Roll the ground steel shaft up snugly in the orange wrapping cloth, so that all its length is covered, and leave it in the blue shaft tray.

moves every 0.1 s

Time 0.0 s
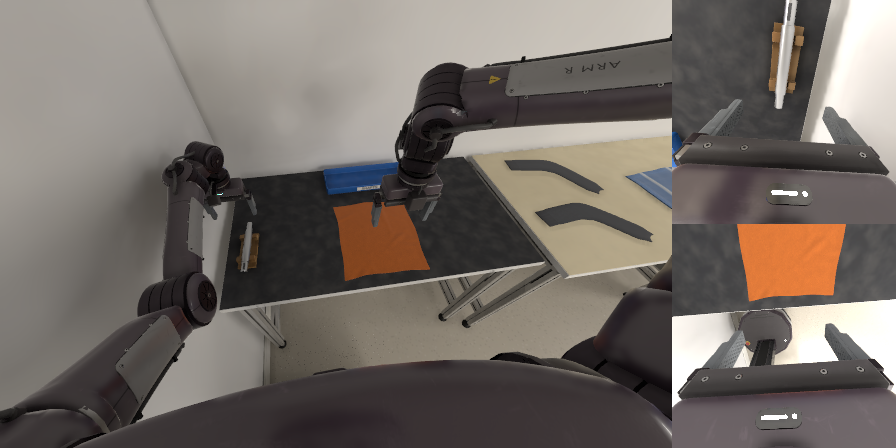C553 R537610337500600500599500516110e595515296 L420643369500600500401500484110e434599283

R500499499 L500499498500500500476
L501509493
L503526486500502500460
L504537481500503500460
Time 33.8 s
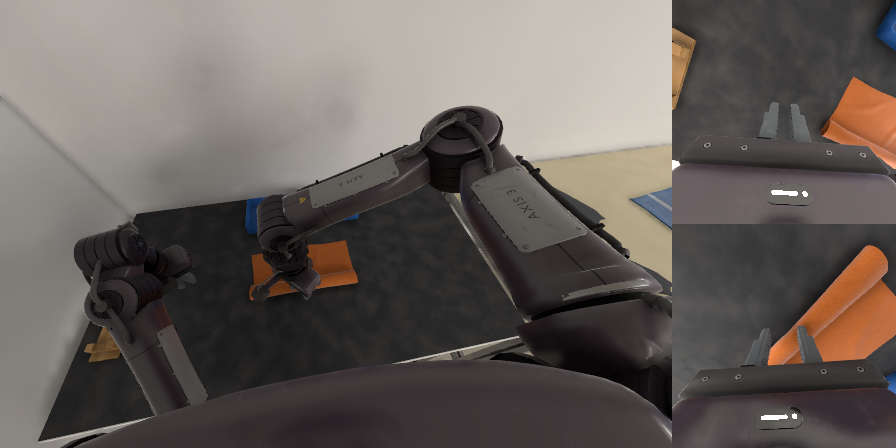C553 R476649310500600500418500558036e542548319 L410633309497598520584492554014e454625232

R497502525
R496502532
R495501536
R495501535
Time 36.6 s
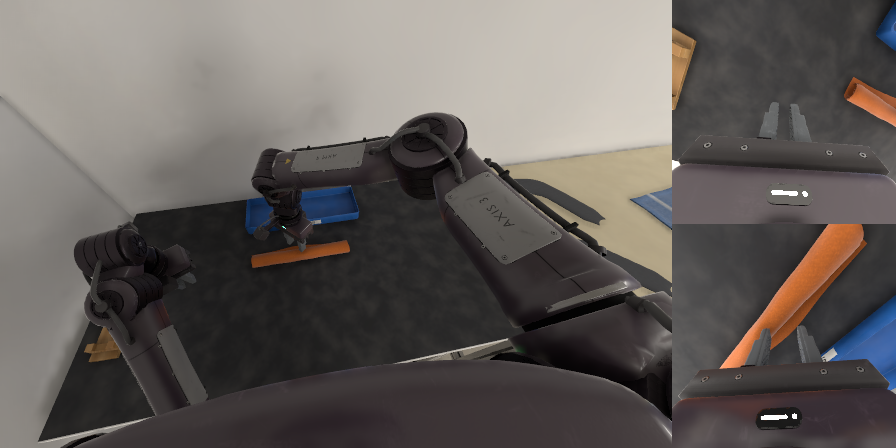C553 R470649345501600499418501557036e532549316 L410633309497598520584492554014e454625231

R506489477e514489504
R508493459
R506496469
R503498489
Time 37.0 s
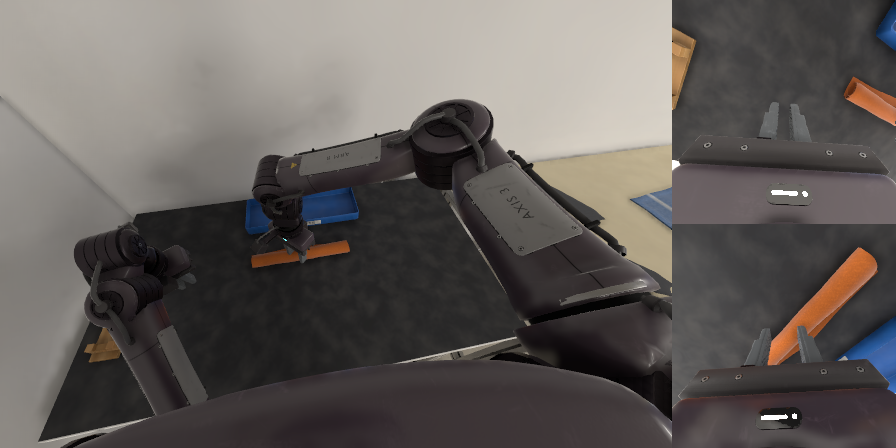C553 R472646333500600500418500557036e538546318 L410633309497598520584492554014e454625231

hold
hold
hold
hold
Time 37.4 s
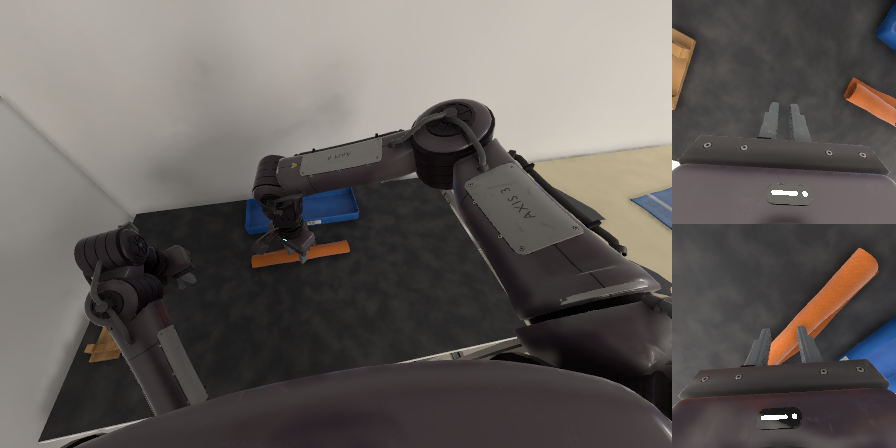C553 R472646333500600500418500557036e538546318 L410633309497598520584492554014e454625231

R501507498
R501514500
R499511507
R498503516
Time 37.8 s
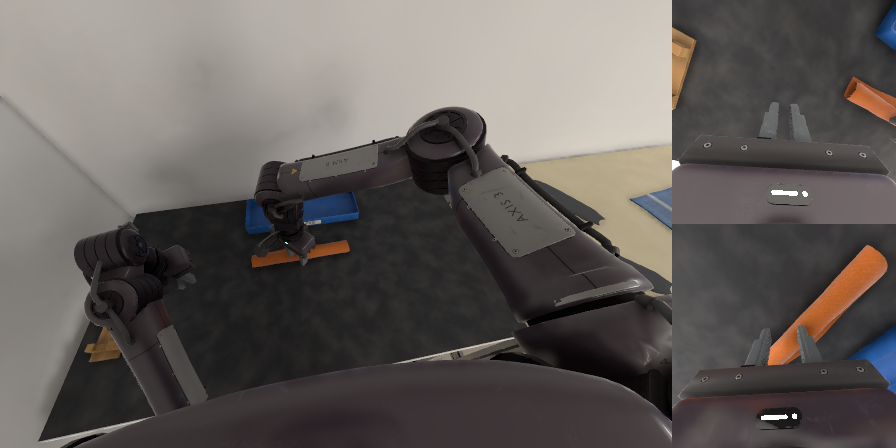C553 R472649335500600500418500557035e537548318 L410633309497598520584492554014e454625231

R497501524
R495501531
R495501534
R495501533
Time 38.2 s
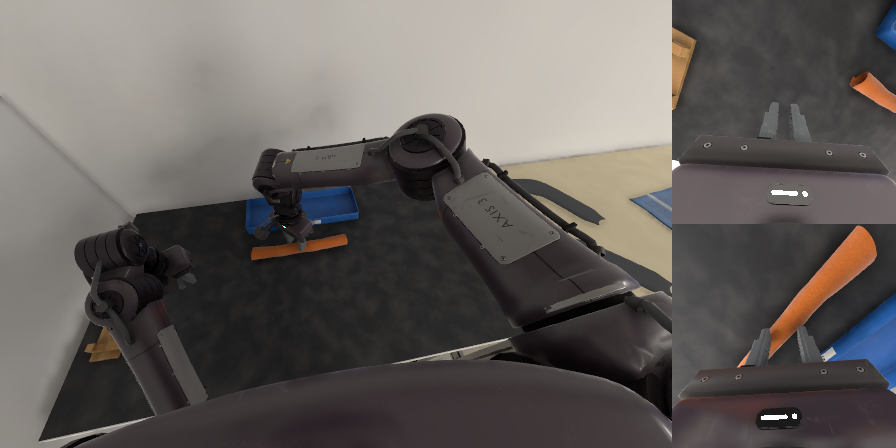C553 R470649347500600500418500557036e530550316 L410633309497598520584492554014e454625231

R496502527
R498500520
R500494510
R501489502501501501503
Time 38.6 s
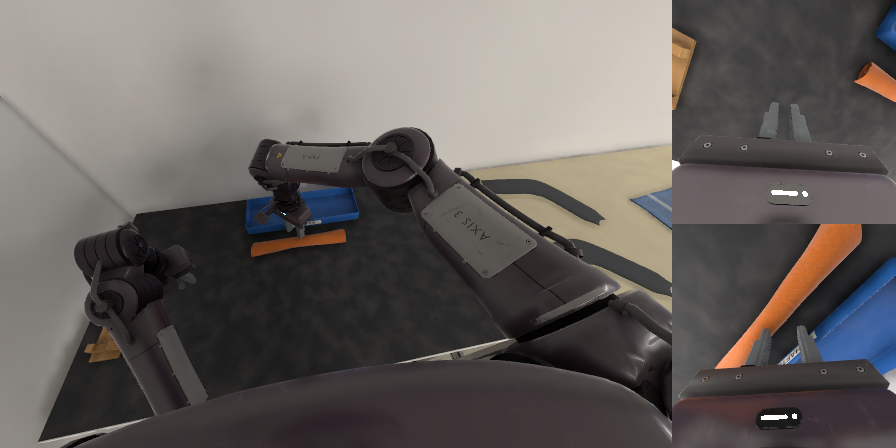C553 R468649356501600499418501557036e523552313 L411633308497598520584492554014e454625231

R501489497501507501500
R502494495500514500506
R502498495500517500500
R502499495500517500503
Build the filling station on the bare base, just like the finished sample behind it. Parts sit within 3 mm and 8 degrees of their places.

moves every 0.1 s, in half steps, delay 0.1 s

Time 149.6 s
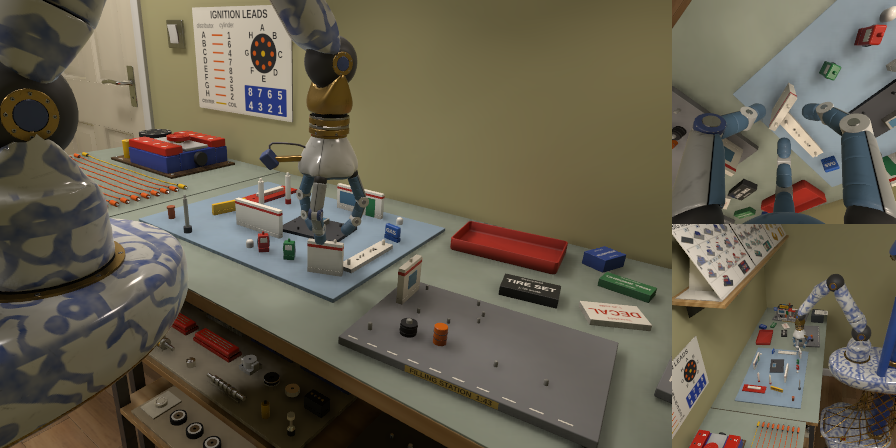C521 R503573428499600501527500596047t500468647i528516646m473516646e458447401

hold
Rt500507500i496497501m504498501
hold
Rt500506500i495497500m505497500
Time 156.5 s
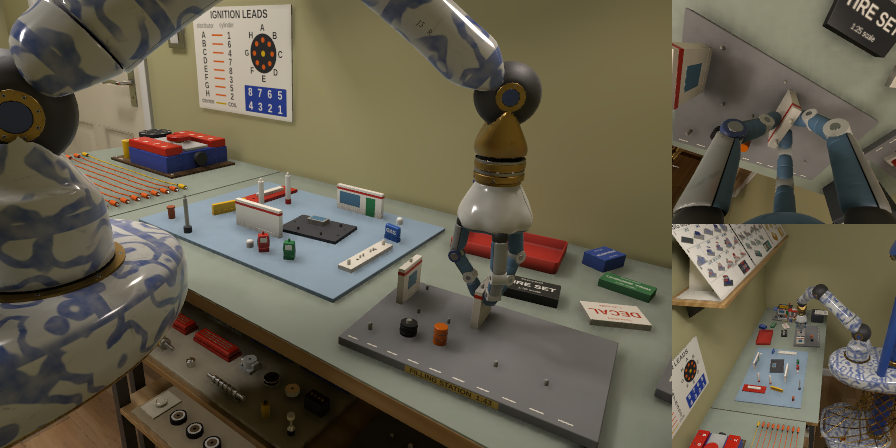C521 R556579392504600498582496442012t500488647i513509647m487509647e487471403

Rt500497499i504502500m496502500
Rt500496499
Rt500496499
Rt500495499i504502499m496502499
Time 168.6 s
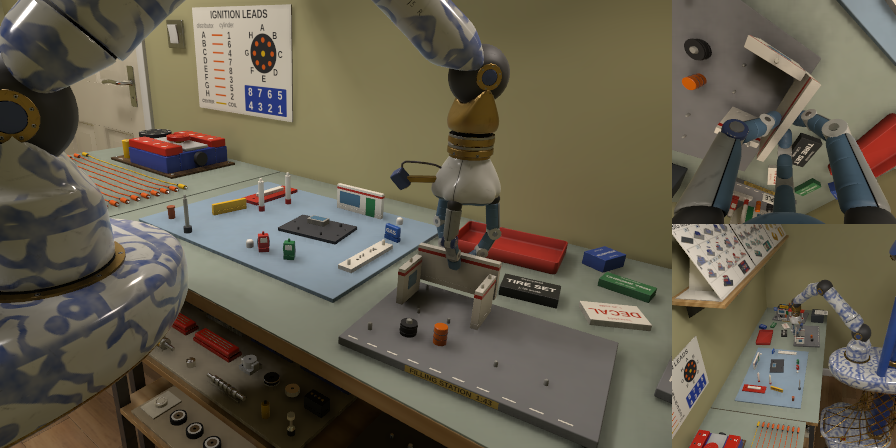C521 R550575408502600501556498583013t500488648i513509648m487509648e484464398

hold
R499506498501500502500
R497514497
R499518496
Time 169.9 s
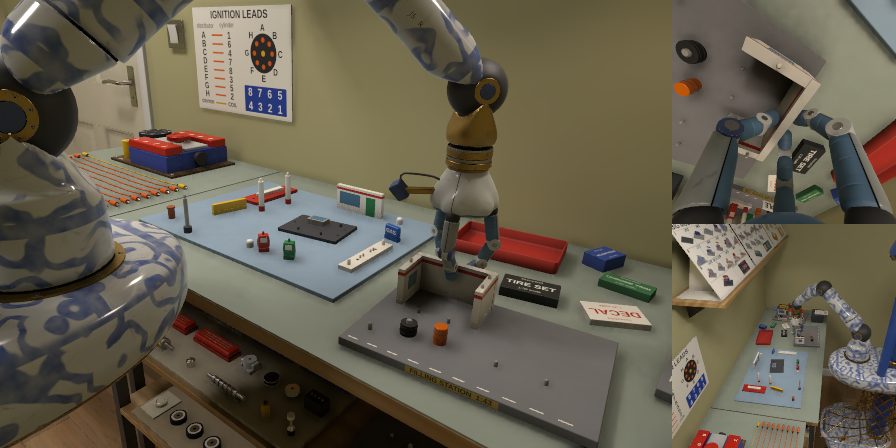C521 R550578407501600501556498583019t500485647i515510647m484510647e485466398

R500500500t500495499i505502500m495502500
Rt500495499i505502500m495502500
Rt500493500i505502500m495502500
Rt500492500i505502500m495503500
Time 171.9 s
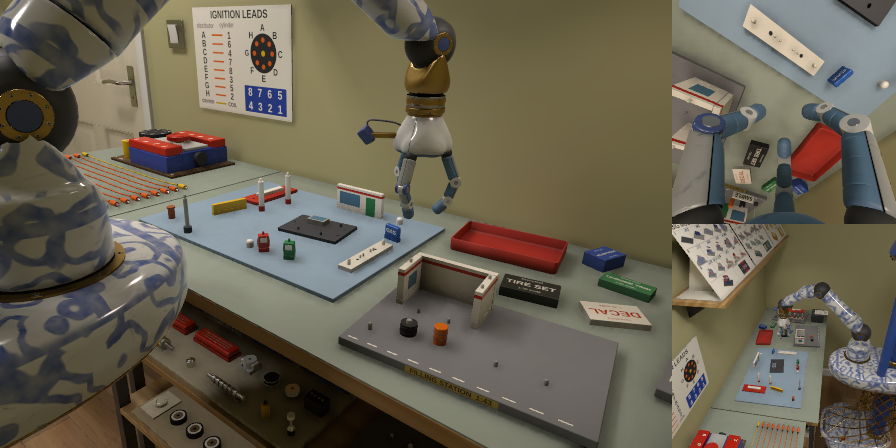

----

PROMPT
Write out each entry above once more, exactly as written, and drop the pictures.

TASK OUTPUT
Roll the ground steel shaft up snugly in the orange wrapping cloth, so that all its length is covered, and leave it in the blue shaft tray.

moves every 0.1 s

Time 0.0 s
C553 R537610337500600500599500516110e595515296 L420643369500600500401500484110e434599283

R500499499 L500499498500500500476
L501509493
L503526486500502500460
L504537481500503500460
Time 33.8 s
C553 R476649310500600500418500558036e542548319 L410633309497598520584492554014e454625232

R497502525
R496502532
R495501536
R495501535
Time 36.6 s
C553 R470649345501600499418501557036e532549316 L410633309497598520584492554014e454625231

R506489477e514489504
R508493459
R506496469
R503498489
Time 37.0 s
C553 R472646333500600500418500557036e538546318 L410633309497598520584492554014e454625231

hold
hold
hold
hold
Time 37.4 s
C553 R472646333500600500418500557036e538546318 L410633309497598520584492554014e454625231

R501507498
R501514500
R499511507
R498503516
Time 37.8 s
C553 R472649335500600500418500557035e537548318 L410633309497598520584492554014e454625231

R497501524
R495501531
R495501534
R495501533
Time 38.2 s
C553 R470649347500600500418500557036e530550316 L410633309497598520584492554014e454625231

R496502527
R498500520
R500494510
R501489502501501501503
Time 38.6 s
C553 R468649356501600499418501557036e523552313 L411633308497598520584492554014e454625231

R501489497501507501500
R502494495500514500506
R502498495500517500500
R502499495500517500503
Build the filling station on the bare base, just like the finished sample behind it. Parts sit within 3 mm and 8 degrees of their places.

moves every 0.1 s, in half steps, delay 0.1 s

Time 149.6 s
C521 R503573428499600501527500596047t500468647i528516646m473516646e458447401

hold
Rt500507500i496497501m504498501
hold
Rt500506500i495497500m505497500
Time 156.5 s
C521 R556579392504600498582496442012t500488647i513509647m487509647e487471403

Rt500497499i504502500m496502500
Rt500496499
Rt500496499
Rt500495499i504502499m496502499
Time 168.6 s
C521 R550575408502600501556498583013t500488648i513509648m487509648e484464398

hold
R499506498501500502500
R497514497
R499518496
Time 169.9 s
C521 R550578407501600501556498583019t500485647i515510647m484510647e485466398

R500500500t500495499i505502500m495502500
Rt500495499i505502500m495502500
Rt500493500i505502500m495502500
Rt500492500i505502500m495503500
Time 171.9 s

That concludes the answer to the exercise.